In the late 1960s, Bearden and others formed the Cinque Gallery of New York in part to protest the Metropolitan Museum of Art's infamous exhibition Harlem on My Mind (1969), which excluded black artists from contributing. Cinque solely represented African-American artists. Bearden was also a founding member of the Studio Museum in Harlem.

The 1970s were a productive and positive period for the artist. With his wife, he spent a great deal of time on the Caribbean island of St. Martin where Nanette's ancestors had lived; in 1973, they built an island retreat there. At this time, Caribbean influences and images asserted themselves in his work, as he intensely studied the customs and spirituality brought over from Africa during the slave trade. Increasingly, Bearden's collages of the 1970s took on musical themes, from the urban blues of Kansas City and Harlem nightclubs, to the blues and church music of Mecklenburg, North Carolina. Bearden also began to design costumes and theatrical sets for his wife's dance troupe and for the renowned Alvin Ailey Dance Theater, bringing together the visual arts, dance, and music in one art form.

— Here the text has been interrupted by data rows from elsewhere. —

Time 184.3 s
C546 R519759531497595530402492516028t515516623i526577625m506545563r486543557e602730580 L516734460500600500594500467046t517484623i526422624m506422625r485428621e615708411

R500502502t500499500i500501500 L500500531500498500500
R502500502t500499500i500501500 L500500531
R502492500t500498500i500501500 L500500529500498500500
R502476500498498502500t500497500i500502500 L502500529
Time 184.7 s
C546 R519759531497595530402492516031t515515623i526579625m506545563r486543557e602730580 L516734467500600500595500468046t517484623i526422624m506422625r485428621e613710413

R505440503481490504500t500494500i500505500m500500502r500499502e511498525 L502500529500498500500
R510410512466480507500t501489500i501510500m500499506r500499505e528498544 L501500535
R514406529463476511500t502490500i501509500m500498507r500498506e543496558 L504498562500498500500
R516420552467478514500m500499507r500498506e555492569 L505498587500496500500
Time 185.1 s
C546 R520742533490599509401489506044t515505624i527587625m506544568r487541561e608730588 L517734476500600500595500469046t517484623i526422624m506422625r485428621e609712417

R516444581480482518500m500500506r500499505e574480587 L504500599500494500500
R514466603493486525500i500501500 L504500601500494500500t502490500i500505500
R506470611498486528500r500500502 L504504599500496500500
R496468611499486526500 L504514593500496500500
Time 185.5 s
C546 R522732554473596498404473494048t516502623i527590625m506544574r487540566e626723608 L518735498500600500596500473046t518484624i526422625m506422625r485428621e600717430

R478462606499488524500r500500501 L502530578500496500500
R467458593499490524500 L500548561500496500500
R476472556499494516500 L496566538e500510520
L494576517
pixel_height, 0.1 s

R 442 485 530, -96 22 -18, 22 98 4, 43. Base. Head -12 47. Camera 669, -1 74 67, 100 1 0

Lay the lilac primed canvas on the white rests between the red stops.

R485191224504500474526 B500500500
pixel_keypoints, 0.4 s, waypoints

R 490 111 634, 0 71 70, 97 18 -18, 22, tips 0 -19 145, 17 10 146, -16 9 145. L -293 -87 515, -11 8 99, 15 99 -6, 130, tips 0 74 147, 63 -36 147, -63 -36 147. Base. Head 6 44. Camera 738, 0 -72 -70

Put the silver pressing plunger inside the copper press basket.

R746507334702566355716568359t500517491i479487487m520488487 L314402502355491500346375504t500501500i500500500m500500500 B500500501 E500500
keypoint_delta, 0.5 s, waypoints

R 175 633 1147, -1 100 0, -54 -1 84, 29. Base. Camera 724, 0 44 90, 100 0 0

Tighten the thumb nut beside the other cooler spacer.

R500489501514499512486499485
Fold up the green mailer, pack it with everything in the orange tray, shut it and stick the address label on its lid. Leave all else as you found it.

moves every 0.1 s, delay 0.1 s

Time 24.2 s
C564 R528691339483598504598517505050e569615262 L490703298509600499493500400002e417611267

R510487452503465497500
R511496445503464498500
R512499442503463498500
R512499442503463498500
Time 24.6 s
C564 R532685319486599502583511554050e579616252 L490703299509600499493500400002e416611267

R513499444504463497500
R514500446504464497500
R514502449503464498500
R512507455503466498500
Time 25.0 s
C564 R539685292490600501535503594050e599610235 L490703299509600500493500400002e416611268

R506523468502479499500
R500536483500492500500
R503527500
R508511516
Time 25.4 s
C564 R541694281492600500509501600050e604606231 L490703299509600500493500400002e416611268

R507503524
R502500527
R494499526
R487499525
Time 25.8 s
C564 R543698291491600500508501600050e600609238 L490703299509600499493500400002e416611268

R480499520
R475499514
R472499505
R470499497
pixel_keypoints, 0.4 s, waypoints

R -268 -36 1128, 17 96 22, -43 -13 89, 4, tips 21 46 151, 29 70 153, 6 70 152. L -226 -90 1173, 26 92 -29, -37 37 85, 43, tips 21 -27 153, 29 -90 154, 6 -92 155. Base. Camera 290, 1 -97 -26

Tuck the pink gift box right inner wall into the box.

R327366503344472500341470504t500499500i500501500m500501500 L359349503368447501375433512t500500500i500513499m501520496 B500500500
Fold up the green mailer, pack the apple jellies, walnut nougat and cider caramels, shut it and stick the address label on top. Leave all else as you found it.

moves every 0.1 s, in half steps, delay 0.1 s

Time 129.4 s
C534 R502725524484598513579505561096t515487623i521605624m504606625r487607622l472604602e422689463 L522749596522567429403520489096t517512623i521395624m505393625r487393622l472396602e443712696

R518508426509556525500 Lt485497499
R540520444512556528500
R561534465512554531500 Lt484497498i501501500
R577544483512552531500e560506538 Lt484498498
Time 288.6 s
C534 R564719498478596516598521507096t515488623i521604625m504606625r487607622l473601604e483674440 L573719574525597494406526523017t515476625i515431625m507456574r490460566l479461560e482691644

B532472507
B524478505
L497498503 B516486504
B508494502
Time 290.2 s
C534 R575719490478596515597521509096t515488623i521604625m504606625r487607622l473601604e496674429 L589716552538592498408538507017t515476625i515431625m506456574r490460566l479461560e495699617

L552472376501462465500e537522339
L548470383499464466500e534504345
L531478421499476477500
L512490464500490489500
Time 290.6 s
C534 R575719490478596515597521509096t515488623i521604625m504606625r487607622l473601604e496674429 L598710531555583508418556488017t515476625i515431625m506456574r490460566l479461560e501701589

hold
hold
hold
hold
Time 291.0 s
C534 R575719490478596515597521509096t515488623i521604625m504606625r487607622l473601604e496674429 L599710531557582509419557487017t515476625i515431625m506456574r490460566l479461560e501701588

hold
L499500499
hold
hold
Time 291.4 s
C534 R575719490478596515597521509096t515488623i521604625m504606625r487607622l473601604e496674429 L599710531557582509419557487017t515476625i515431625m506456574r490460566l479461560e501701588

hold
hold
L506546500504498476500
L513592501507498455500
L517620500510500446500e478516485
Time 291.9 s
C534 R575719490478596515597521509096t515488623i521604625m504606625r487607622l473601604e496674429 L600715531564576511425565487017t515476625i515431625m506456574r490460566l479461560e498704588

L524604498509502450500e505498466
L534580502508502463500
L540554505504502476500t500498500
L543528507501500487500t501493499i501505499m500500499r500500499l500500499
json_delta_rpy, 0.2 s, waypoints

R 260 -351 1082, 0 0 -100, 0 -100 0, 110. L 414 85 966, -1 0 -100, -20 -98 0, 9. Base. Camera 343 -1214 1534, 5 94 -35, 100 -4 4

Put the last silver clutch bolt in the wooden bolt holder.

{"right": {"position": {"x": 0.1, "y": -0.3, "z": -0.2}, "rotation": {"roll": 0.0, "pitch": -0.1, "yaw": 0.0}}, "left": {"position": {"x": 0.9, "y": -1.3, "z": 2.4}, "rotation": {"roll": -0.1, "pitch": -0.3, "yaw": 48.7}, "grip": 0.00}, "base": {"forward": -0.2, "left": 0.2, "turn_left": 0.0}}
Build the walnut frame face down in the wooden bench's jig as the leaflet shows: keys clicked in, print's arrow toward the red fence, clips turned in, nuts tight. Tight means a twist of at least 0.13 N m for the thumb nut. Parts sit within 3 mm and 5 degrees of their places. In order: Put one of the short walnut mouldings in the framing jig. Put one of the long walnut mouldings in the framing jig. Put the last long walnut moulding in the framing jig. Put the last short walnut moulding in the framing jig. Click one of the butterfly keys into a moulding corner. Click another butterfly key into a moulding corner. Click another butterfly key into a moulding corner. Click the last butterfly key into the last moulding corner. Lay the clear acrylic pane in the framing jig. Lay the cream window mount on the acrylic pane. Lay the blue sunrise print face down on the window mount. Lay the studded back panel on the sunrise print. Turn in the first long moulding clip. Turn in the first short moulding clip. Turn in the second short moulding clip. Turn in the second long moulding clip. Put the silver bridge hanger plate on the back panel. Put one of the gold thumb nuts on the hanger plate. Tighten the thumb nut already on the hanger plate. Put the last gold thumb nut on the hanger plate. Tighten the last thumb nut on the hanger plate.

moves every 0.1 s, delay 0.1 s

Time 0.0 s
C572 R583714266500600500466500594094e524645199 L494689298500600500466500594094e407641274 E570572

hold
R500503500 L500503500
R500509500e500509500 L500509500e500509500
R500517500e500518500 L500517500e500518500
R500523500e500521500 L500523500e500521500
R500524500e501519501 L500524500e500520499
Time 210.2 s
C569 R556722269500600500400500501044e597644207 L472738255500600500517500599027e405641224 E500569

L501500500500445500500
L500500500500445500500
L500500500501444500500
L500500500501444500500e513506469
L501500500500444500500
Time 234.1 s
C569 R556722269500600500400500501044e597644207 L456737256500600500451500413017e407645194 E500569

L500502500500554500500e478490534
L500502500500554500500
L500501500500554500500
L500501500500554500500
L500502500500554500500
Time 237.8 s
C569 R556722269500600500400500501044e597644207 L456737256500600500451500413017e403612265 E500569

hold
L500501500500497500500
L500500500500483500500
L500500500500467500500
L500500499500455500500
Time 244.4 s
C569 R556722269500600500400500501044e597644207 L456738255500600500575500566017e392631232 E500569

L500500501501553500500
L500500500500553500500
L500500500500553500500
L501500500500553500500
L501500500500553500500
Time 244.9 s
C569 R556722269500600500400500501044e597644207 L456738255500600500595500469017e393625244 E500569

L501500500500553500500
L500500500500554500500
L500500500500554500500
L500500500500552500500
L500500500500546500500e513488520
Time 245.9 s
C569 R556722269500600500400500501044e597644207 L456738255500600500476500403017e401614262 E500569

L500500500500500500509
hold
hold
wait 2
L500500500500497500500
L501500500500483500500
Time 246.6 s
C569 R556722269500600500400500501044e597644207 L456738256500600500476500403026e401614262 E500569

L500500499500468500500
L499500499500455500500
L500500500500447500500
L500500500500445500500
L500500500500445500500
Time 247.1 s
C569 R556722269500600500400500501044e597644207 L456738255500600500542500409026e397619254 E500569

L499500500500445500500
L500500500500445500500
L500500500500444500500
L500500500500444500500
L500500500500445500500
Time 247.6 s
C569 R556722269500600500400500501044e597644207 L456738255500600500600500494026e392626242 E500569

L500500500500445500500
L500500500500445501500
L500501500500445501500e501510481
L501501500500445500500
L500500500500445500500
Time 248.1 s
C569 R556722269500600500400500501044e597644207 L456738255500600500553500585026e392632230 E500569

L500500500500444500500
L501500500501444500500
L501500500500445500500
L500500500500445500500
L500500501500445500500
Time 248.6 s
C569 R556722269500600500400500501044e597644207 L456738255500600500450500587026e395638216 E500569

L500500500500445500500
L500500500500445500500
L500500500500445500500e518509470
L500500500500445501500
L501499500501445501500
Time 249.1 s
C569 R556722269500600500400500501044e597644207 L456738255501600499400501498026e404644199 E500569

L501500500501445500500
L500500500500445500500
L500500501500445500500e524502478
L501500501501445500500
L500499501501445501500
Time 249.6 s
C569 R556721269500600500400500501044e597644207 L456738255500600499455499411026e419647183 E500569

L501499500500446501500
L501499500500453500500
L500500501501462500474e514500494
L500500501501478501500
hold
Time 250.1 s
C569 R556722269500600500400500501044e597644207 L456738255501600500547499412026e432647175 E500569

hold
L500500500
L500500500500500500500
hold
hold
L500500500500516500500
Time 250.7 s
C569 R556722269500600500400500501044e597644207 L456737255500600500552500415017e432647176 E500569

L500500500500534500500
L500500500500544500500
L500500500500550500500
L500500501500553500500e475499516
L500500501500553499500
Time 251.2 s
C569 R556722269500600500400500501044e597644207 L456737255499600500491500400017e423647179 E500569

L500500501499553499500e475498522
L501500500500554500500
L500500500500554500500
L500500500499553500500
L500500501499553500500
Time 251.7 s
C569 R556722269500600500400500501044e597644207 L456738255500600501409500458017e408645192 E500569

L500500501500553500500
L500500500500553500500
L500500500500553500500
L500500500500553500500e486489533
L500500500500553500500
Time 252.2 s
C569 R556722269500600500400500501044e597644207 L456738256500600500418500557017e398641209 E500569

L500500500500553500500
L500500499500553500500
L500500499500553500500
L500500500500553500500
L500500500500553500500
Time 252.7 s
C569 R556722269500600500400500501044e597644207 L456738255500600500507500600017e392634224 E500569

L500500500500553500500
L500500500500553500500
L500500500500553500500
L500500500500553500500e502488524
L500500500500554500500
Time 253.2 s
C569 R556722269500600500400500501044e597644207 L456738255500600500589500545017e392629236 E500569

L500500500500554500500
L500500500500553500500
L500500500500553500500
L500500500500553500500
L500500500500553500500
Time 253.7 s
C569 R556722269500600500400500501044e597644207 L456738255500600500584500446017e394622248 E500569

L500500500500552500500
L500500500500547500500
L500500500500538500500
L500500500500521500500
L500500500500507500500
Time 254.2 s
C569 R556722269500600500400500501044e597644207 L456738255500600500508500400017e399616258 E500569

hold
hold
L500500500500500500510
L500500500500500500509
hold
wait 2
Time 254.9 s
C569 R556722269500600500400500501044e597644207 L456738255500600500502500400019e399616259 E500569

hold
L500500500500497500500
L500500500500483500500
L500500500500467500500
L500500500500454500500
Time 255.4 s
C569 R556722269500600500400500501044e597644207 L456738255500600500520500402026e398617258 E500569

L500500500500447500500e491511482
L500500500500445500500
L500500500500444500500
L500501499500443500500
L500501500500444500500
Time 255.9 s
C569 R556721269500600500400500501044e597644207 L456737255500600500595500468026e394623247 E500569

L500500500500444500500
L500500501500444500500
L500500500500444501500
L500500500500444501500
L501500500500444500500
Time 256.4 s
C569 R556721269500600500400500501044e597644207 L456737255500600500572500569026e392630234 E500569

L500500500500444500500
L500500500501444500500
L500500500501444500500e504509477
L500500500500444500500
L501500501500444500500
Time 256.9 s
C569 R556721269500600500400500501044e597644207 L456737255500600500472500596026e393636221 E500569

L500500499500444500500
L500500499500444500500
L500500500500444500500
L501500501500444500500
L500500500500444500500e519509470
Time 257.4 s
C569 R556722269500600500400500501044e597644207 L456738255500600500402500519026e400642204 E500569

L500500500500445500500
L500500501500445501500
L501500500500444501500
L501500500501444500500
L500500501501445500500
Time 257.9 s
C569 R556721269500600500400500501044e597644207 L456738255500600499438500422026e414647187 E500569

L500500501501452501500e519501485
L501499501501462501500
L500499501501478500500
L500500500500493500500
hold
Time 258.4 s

Towards the end of his life, Bearden received numerous prestigious awards including election to the American Academy of Arts and Letters in 1966, honorary doctoral degrees, and the President's National Medal of the Arts in 1987. President Jimmy Carter hosted a White House reception for the artist in 1980. Both the National Urban League and the NAACP awarded him great honors. By 1982, Bearden's health had become compromised, yet he kept working up until his death. Bearden succumbed to bone cancer in a New York hospital on March 12, 1988. His ashes were taken to his property on St. Martin, as the French West Indies had been the subject of later works.

The Legacy of Romare Bearden

Perhaps Bearden's greatest legacy is as a role model for all artists in trusting one's own vision. When Abstract Expressionism was "the" artistic movement to engage with, Bearden forged his own path and began making collages specific to his experiences as an African American man. This inclination to mine the Southern black experience and that of the urban North still influences artists who find their bearings in art of their own heritage and locale. Finally, Bearden's importance is in revising the art of collage for the American story.

Bearden's fame and artistic influence has grown exponentially since the 1980s. With the greater inclusiveness of African American art within traditional, predominantly white mainstream survey texts and college classes, Bearden is no longer isolated on the margins of art history. This greater exposure is mirrored in museum collecting practices and major exhibitions of which Bearden has had many over the past two decades. Additionally, the establishment of the Romare Bearden Foundation has helped not only to grow his name and public awareness, but also, to encourage and foster the growth of untold numbers of artists in the present day.